Até “à hora da bica”, ou seja, do almoço, as pessoas tratam dos recados, sobretudo nos correios e no centro de saúde, vão ao café e ao restaurante da vila e, só depois, recolhem a casa, descreve o ribatejano ao PÚBLICO.

“O vale depois dessa hora parece Sevilha e a Andaluzia com a siesta, as pessoas ficam por casa com as ventoinhas e o ar condicionado ligados. Não se costuma ver gente na rua durante a tarde”, garante. E o calor de segunda-feira não reduziu o ritmo da vida em Vale de Santarém? “Nada”, respondeu, com um sorriso tranquilo. “Quer dizer” – corrigiu, olhando para a esposa – “quase nada, morreram sete canários do meu sogro.”

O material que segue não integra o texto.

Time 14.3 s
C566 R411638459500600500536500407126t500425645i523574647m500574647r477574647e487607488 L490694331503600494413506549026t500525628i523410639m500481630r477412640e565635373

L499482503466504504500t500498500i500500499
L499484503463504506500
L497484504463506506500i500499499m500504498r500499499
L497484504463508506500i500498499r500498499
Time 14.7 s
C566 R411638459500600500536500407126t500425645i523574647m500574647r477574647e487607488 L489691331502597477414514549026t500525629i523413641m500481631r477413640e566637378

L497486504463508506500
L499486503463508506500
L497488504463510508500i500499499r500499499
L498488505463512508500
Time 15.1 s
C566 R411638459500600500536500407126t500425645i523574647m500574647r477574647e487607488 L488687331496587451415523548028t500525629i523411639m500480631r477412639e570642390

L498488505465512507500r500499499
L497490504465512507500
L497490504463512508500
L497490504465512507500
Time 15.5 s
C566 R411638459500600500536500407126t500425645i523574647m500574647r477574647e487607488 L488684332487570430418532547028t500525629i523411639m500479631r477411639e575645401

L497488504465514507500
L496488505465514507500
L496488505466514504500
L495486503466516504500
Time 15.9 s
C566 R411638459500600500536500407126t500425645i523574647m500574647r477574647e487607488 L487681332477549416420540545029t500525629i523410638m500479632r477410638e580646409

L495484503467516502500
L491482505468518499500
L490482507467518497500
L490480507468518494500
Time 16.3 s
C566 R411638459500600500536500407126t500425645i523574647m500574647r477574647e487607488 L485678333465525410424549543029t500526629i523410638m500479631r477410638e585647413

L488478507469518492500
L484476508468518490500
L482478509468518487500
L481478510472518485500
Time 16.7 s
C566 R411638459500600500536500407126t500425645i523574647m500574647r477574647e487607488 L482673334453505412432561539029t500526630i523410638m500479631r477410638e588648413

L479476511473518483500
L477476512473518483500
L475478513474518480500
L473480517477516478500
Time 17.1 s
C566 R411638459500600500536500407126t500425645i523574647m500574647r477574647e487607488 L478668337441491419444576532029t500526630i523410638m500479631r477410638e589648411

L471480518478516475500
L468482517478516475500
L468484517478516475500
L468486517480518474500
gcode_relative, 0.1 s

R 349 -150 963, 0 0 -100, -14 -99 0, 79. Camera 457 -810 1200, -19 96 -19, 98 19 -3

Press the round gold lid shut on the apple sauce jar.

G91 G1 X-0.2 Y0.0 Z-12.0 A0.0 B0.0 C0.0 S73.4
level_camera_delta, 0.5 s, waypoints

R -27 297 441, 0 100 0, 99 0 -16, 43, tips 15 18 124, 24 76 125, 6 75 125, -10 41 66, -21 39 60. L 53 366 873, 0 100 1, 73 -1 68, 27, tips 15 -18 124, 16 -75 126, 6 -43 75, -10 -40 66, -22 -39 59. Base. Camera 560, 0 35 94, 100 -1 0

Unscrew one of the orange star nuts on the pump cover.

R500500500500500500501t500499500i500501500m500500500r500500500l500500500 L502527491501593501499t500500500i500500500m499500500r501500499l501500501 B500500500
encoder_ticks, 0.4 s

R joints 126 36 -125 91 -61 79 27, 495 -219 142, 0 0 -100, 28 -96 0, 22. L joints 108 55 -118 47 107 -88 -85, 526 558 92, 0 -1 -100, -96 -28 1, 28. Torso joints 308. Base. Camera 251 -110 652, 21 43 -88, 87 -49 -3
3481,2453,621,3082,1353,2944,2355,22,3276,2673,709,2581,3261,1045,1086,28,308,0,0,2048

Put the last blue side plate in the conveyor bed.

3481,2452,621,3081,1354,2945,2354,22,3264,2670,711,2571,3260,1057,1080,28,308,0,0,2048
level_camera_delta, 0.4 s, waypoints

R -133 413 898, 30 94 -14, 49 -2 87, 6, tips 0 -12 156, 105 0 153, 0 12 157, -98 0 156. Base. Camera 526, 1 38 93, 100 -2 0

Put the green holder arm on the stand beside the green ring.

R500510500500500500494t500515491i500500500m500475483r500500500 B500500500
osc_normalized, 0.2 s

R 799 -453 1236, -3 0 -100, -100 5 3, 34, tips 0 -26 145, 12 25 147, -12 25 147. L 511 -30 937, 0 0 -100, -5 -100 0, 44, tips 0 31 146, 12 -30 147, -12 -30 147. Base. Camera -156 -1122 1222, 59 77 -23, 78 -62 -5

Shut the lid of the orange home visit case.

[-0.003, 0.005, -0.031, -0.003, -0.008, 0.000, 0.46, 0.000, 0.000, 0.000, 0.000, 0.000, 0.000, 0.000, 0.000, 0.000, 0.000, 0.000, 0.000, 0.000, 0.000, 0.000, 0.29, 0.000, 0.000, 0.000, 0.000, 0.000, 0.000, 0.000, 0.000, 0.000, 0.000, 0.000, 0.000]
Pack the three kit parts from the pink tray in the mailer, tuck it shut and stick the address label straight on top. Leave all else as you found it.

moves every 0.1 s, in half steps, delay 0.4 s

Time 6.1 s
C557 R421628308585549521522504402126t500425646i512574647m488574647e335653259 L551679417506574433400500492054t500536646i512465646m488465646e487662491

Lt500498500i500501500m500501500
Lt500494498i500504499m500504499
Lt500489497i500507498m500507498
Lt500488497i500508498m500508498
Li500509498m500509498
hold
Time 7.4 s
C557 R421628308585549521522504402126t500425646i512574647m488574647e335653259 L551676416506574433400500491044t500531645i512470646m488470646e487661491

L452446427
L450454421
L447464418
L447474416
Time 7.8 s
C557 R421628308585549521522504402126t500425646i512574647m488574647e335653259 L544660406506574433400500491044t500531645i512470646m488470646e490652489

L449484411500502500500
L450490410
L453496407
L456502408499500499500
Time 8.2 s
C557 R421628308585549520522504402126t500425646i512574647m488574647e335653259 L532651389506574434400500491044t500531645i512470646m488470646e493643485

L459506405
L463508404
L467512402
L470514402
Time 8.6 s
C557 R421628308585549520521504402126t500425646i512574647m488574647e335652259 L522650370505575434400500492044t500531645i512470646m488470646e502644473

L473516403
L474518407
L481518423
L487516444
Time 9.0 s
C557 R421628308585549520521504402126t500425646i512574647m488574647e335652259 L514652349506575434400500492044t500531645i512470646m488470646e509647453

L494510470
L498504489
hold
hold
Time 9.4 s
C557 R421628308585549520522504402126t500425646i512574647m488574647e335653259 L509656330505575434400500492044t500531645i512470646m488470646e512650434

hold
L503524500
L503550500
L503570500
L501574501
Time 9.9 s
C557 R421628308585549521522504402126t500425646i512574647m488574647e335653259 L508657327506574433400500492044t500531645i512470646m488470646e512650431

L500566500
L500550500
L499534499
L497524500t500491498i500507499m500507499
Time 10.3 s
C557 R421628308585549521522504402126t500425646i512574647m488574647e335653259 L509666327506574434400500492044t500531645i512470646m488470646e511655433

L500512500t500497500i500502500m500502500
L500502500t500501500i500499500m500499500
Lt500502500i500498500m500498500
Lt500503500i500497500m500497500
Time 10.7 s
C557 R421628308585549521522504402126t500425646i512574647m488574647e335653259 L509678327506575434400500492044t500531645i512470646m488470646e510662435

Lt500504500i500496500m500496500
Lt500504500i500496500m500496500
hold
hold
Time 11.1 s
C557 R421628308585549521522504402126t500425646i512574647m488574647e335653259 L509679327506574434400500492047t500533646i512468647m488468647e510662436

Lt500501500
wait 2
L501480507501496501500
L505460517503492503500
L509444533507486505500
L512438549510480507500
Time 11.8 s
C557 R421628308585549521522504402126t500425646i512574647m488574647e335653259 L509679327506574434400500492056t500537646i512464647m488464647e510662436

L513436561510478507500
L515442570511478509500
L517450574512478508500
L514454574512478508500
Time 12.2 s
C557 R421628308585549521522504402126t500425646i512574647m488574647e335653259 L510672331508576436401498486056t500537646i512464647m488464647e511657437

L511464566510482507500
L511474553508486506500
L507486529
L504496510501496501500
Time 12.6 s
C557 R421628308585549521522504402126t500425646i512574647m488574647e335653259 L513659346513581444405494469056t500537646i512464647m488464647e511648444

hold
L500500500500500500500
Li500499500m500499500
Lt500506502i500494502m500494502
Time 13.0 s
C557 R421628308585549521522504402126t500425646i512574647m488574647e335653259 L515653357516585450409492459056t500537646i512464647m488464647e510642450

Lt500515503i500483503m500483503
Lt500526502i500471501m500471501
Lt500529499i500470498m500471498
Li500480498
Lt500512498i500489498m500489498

A única diferença notada por Francisco Sacramento foi a ausência da nortada proveniente do rio Tejo que atenua a sensação de calor. Por isso, acrescenta, na segunda-feira, o vale foi coberto por uma “estufa” térmica, um fenómeno cada vez “mais recorrente” e que torna as noites “difíceis”, uma vez que as fachadas das moradias, ainda que pintadas de branco, não são capazes de isolar o interior de tanto calor acumulado.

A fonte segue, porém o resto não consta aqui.